FizzBuzz is an example of an interview question where the challenger is given a trivial problem with the objective to belt out a complete program.
Write a program that prints the numbers from 1 to 100. But for multiples of three print “Fizz” instead of the number and for the multiples of five print “Buzz”. For numbers which are multiples of both three and five print “FizzBuzz”.
Most good programmers should be able to write out on paper a program which does this in a under a couple of minutes.
Want to know something scary ? - the majority of comp sci graduates can’t. I’ve also seen self-proclaimed senior programmers take more than 10-15 minutes to write a solution.
Something scarier for me personally is that it took me 5 minutes to do it.

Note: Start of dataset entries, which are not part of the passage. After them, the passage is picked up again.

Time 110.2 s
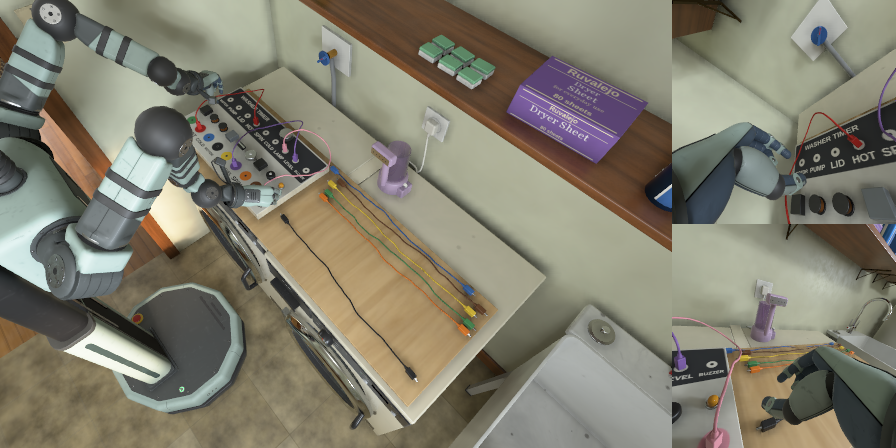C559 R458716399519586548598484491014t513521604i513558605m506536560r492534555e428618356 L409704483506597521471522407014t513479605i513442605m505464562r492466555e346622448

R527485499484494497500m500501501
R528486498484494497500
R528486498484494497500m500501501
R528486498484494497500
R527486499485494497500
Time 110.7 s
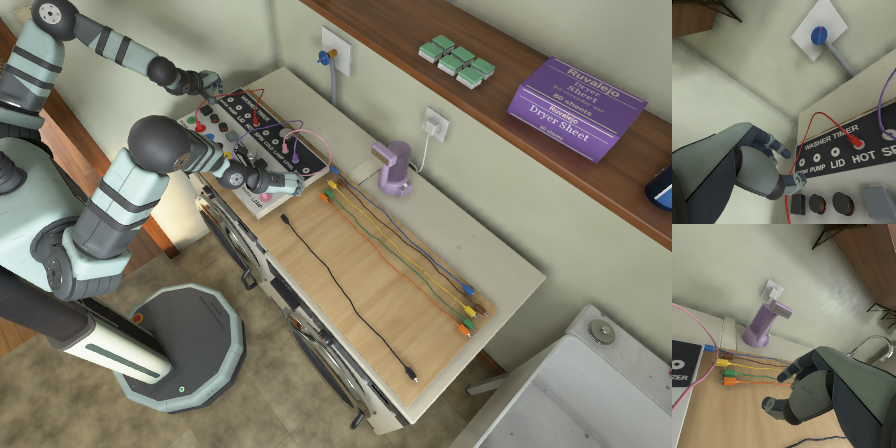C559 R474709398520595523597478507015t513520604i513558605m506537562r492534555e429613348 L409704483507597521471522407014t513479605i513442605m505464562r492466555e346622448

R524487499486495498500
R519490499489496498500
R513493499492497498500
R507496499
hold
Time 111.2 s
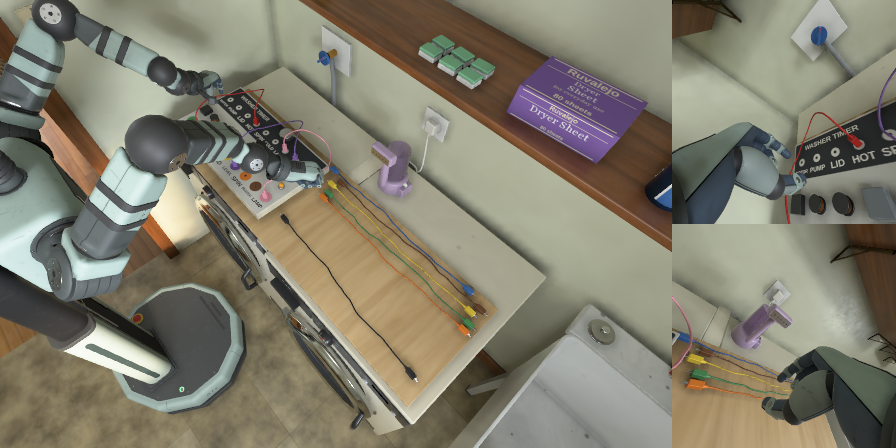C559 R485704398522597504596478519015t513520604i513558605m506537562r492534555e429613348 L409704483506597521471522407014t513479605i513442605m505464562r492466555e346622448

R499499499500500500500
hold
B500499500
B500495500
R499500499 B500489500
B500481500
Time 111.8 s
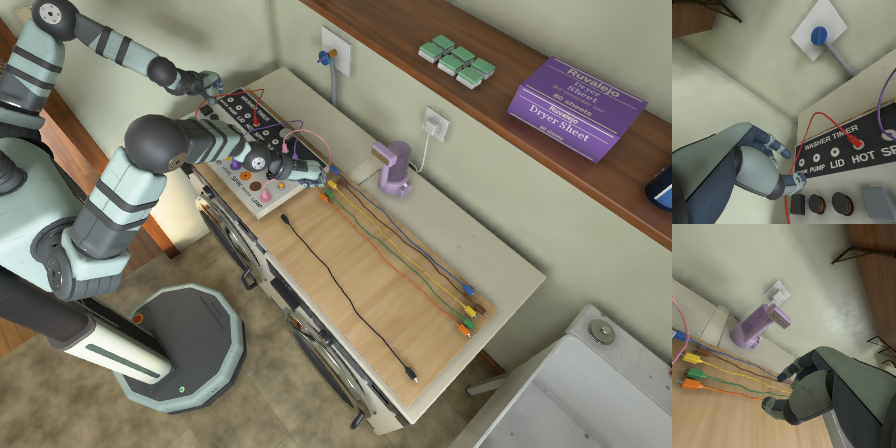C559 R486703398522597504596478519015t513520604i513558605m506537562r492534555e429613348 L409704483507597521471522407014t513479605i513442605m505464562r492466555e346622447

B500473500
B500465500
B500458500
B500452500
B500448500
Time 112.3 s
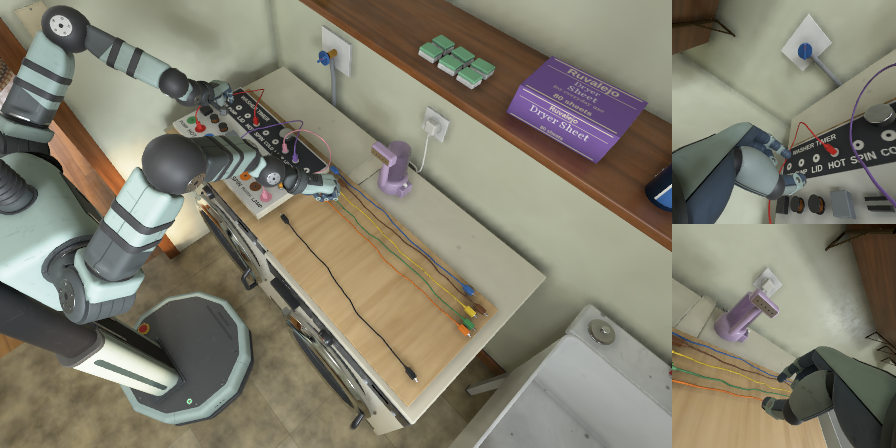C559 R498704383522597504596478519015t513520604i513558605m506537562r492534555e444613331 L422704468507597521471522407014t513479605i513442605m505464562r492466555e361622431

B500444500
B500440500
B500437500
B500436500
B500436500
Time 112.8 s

I don't know just who would be able to finish in 2 minutes. It looks like they are measuring the speed with which a person can write on paper instead of programming ability.
If they start asking this shit at interviews, my only hope is real estate or insurance.
P.S. English kids who play this game in kindergarten are freaking geniuses. The only sensible plan seems to be to keep two counters, which is actually quite challenging. I saw mental excersises like that, given in all seriouseness. For example, you read a long string of icons and count the number of ducks and airplanes in it, separately. Virtually nobody can keep track of 4 items together. The alternative for the kids is to sum numbers for a division by 3 really quickly. I don't know if kids are up to it.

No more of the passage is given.